The coming of Toyota suggests that the greatest natural advantage of northern France - its location - may be producing dividends at last.

Burnaston

"To be honest, I'm glad Toyota have gone to France, we're quite happy as we are" said Riba Rich as she strolled with a friend through the Derbyshire village of Burnaston.

In the distance was the sprawling cream-coloured complex of Toyota UK, which opened seven years ago.

"I'm sorry we won't be getting the jobs here, but we didn't when Toyota first arrived.

"Most people at the plant were unemployed and came from Coventry or Birmingham or they came over from Japan.

"We are a farming village really although we only have two working farms here now.

"One of the farms was bought up by Toyota. I must admit we were scared at the time. We thought everything would change and we didn't want that because there aren't many villages like Burnaston left.

"We don't have a shop, a church, a pub or even a post office. All we have is the meeting hall. We are just a sleepy rural village."

Mrs Rich, who has lived in Burnaston for 40 years, walked on, down the narrow main street which was empty, past the large well-cared for houses, one or two of them now home to managers at Toyota UK including a Japanese family.

"We get students here asking about Toyota as part of their study projects. They've been coming for the last four years and I tell them to ask their teachers why they can't think of something else to do."

Mrs Rich laughed at the idea with a friend who worked briefly for Toyota as a secretary and preferred not to be named.

But she said: "If anything it's more of an embarrassment to the Government that Toyota are going to France rather than a disappointment to us.

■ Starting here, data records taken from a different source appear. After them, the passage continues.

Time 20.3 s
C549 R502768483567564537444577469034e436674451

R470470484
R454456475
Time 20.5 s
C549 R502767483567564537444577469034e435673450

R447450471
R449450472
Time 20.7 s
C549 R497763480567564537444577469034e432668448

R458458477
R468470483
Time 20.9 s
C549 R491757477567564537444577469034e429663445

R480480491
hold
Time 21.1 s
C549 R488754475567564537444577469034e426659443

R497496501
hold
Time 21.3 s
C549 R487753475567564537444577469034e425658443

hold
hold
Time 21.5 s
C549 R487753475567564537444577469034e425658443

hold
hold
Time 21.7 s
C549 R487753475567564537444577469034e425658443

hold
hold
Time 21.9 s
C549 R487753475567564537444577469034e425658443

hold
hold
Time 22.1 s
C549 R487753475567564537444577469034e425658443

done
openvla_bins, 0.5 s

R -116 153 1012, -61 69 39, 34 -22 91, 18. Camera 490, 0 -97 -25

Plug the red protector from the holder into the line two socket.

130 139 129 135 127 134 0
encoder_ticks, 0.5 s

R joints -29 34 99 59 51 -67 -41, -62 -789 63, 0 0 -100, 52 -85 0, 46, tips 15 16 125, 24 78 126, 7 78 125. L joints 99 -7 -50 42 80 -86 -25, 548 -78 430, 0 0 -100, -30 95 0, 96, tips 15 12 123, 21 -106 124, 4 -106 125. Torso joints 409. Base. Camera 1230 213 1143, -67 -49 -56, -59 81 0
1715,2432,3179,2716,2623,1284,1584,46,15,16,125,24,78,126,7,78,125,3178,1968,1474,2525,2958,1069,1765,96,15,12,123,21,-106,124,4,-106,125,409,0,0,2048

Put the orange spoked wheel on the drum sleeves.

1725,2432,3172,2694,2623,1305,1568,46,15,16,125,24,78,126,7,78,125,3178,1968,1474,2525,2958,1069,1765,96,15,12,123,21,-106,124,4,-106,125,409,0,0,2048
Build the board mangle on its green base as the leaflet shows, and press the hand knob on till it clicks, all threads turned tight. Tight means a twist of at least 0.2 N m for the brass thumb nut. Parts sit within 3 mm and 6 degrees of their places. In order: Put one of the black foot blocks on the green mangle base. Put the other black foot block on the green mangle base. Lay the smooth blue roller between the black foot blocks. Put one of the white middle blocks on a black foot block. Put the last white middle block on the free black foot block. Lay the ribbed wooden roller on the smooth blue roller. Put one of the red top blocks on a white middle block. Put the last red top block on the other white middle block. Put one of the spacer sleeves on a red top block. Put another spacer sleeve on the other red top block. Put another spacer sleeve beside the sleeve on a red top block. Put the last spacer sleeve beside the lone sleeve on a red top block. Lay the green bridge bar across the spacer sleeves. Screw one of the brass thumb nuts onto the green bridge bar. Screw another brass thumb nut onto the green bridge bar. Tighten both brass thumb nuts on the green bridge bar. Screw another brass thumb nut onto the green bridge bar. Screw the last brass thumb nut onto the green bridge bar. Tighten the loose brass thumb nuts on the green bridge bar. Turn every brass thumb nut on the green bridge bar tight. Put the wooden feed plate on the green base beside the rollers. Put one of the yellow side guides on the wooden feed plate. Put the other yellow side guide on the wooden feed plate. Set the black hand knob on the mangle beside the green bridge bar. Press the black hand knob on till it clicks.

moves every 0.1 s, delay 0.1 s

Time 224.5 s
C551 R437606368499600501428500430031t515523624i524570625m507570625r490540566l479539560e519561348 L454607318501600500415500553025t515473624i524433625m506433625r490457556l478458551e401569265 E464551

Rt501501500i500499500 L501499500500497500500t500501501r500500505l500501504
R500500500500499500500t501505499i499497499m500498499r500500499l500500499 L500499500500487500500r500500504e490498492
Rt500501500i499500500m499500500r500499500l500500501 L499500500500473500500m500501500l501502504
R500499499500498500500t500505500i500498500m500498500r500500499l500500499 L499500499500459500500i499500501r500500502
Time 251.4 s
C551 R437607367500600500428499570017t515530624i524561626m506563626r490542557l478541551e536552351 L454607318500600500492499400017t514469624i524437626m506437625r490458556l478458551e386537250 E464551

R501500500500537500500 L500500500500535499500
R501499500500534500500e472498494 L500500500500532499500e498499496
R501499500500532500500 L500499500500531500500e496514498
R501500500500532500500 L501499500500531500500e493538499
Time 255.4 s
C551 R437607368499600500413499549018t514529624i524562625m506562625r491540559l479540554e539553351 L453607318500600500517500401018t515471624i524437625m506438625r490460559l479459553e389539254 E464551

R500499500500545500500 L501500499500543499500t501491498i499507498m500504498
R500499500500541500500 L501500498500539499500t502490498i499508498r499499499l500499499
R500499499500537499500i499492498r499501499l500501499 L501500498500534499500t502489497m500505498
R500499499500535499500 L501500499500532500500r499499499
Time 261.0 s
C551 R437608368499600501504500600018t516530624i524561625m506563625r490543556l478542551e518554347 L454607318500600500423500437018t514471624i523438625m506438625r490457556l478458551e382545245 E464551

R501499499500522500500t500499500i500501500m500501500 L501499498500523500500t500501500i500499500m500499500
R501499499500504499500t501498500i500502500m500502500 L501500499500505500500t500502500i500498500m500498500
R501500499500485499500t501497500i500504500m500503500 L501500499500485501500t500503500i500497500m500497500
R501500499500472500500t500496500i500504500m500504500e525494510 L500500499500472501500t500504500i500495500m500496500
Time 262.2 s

We are happy as we are and don't want to see any further expansion."

Toyota is investing pounds 260m at its Burnaston plant to launch the Avensis model and is extending the plant to build the Corolla. It also currently recruiting staff. At the factory the deputy managing director Bryan Jackson said: "We are not disappointed. We take Toyota's decision to build a second plant in Europe as an endorsement of what we have achieved."